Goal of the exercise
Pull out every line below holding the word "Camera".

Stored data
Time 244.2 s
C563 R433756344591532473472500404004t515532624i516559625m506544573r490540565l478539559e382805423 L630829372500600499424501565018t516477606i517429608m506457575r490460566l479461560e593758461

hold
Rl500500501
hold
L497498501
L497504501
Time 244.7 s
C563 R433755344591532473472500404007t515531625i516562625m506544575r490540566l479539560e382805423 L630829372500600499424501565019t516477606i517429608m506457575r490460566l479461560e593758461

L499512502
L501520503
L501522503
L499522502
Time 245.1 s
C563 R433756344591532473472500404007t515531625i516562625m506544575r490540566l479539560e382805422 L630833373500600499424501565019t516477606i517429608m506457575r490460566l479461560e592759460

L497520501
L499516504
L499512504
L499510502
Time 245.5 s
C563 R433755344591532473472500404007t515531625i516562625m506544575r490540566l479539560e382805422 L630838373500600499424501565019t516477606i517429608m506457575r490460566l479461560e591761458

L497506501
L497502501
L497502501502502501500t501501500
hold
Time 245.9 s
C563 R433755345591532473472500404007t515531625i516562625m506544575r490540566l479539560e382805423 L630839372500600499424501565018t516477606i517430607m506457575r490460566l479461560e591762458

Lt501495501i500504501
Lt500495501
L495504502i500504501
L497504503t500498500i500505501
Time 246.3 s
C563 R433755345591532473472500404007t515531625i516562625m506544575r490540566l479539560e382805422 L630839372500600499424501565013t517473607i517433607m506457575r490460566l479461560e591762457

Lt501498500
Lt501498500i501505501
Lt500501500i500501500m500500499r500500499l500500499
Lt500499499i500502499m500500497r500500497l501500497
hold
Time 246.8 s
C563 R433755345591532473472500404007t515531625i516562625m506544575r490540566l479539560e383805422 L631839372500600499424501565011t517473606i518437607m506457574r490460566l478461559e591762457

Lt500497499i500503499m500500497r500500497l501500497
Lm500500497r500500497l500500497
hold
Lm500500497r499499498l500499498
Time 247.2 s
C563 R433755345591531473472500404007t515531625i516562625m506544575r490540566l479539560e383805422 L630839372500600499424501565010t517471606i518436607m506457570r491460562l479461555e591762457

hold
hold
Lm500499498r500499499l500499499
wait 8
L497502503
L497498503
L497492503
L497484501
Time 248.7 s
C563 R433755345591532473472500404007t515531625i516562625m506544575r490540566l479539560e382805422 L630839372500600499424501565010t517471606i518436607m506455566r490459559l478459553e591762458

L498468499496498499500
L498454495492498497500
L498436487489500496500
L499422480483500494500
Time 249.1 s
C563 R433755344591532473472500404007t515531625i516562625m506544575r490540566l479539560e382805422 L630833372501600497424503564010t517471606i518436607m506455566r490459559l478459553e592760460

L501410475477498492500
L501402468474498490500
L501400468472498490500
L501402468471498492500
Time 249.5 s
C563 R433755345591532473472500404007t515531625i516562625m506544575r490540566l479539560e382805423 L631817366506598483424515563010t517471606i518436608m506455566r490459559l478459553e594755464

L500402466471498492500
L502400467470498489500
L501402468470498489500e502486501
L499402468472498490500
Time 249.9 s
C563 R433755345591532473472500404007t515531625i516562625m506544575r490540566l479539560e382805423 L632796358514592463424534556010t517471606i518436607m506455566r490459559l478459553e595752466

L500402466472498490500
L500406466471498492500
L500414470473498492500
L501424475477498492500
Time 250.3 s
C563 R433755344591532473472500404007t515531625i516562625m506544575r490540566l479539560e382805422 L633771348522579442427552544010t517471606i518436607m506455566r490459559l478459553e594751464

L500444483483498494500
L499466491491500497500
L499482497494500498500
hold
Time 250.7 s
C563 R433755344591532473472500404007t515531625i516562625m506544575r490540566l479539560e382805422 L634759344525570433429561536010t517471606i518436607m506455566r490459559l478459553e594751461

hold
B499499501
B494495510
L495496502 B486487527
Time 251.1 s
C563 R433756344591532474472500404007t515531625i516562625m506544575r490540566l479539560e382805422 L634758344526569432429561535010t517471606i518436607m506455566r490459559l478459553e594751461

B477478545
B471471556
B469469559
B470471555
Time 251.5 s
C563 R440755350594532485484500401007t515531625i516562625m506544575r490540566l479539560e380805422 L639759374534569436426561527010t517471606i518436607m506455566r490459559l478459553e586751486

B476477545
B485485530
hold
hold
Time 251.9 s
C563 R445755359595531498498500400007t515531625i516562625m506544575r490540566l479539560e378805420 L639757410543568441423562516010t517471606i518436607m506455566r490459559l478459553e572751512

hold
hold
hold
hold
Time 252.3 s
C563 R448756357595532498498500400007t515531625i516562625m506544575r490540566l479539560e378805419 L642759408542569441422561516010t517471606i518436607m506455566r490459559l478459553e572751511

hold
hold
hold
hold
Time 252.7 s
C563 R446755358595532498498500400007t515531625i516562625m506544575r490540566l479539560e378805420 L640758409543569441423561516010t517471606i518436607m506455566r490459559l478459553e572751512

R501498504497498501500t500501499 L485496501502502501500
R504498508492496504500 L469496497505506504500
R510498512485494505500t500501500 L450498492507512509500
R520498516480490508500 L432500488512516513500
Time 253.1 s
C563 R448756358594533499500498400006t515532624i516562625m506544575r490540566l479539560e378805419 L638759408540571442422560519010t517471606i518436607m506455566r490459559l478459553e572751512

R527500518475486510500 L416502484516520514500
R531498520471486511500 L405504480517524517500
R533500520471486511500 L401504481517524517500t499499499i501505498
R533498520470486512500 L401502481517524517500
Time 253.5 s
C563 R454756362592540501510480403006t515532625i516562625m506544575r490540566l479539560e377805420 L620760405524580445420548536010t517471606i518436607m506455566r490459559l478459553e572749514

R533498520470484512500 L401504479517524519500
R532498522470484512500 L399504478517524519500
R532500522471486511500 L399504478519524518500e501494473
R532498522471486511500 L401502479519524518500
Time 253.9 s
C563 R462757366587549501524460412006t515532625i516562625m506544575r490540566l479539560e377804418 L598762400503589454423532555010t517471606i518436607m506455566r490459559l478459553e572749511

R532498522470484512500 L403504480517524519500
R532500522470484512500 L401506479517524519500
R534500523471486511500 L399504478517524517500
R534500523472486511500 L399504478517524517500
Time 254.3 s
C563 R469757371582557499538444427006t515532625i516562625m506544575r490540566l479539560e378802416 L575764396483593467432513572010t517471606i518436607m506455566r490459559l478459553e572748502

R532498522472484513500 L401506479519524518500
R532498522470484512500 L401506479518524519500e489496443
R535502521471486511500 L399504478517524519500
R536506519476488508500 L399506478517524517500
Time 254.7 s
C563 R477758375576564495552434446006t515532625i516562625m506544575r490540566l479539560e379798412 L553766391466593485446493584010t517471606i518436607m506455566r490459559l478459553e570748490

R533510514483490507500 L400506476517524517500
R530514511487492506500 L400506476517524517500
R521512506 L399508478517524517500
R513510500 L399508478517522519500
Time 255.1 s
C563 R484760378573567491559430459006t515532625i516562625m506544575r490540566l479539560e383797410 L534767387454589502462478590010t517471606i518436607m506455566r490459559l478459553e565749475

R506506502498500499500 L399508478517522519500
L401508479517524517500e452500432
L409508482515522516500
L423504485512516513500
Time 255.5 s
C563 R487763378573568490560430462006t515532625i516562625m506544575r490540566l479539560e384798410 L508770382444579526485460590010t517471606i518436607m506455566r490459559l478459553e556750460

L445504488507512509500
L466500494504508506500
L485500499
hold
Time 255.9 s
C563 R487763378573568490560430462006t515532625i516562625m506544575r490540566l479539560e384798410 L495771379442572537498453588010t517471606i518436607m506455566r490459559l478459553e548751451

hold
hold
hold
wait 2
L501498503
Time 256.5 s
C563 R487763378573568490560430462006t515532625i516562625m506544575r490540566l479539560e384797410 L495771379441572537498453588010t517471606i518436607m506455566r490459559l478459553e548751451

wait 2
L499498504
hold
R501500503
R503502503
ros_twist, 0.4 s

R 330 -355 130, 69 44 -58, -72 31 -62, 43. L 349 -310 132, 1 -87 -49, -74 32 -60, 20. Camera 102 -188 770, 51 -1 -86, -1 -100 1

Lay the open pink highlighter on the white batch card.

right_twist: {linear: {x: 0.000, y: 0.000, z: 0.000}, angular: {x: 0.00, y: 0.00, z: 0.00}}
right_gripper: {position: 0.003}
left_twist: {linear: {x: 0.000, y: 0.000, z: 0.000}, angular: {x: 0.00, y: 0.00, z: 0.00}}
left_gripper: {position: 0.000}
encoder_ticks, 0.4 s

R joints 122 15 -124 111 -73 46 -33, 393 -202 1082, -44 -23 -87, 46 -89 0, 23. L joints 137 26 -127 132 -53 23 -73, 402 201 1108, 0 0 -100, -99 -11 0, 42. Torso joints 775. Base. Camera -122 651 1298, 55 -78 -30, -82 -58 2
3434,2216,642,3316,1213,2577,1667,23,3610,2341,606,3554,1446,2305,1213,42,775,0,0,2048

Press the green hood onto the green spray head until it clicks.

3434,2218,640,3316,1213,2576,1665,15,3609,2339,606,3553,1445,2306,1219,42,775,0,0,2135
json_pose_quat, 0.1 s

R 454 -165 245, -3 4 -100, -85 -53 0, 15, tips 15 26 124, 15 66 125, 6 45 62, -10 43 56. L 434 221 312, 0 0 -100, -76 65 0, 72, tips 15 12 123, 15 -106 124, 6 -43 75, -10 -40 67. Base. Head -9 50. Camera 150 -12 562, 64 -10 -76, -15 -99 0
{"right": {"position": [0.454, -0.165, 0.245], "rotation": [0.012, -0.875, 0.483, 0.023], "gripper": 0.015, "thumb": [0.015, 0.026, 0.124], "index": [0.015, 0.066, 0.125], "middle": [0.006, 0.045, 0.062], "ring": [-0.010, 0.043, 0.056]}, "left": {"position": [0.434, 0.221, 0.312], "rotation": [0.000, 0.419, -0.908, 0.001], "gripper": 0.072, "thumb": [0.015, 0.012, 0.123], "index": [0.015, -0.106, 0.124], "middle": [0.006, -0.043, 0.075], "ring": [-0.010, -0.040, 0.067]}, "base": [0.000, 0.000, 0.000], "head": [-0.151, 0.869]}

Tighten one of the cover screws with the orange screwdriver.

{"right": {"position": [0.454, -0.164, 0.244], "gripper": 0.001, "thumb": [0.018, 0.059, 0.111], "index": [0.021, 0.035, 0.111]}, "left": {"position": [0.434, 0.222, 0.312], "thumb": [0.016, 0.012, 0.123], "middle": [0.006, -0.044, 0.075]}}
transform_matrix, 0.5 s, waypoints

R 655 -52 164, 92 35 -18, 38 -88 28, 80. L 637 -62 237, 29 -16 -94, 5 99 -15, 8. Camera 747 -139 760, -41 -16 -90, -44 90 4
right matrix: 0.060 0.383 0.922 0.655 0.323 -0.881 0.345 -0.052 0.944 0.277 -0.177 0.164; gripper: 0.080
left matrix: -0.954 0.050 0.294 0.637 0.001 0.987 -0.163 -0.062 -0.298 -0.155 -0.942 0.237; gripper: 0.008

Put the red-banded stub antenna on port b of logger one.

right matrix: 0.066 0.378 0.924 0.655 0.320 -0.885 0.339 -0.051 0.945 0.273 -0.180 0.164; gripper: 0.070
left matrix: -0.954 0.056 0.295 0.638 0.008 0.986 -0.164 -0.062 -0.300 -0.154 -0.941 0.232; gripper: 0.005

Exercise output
R 330 -355 130, 69 44 -58, -72 31 -62, 43. L 349 -310 132, 1 -87 -49, -74 32 -60, 20. Camera 102 -188 770, 51 -1 -86, -1 -100 1
R joints 122 15 -124 111 -73 46 -33, 393 -202 1082, -44 -23 -87, 46 -89 0, 23. L joints 137 26 -127 132 -53 23 -73, 402 201 1108, 0 0 -100, -99 -11 0, 42. Torso joints 775. Base. Camera -122 651 1298, 55 -78 -30, -82 -58 2
R 454 -165 245, -3 4 -100, -85 -53 0, 15, tips 15 26 124, 15 66 125, 6 45 62, -10 43 56. L 434 221 312, 0 0 -100, -76 65 0, 72, tips 15 12 123, 15 -106 124, 6 -43 75, -10 -40 67. Base. Head -9 50. Camera 150 -12 562, 64 -10 -76, -15 -99 0
R 655 -52 164, 92 35 -18, 38 -88 28, 80. L 637 -62 237, 29 -16 -94, 5 99 -15, 8. Camera 747 -139 760, -41 -16 -90, -44 90 4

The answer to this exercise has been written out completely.